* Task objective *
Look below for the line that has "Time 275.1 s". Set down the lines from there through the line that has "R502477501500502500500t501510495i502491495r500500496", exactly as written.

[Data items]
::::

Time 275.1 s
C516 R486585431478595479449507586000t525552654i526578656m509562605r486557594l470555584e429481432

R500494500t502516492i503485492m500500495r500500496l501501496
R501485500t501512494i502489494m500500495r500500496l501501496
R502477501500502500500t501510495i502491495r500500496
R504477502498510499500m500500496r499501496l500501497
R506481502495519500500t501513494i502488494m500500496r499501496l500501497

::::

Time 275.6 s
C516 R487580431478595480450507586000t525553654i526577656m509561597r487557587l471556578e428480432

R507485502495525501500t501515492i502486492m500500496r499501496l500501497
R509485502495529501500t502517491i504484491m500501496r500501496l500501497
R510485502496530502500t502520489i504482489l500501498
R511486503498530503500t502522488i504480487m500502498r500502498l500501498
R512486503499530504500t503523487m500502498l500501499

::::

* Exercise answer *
Time 275.1 s
C516 R486585431478595479449507586000t525552654i526578656m509562605r486557594l470555584e429481432

R500494500t502516492i503485492m500500495r500500496l501501496
R501485500t501512494i502489494m500500495r500500496l501501496
R502477501500502500500t501510495i502491495r500500496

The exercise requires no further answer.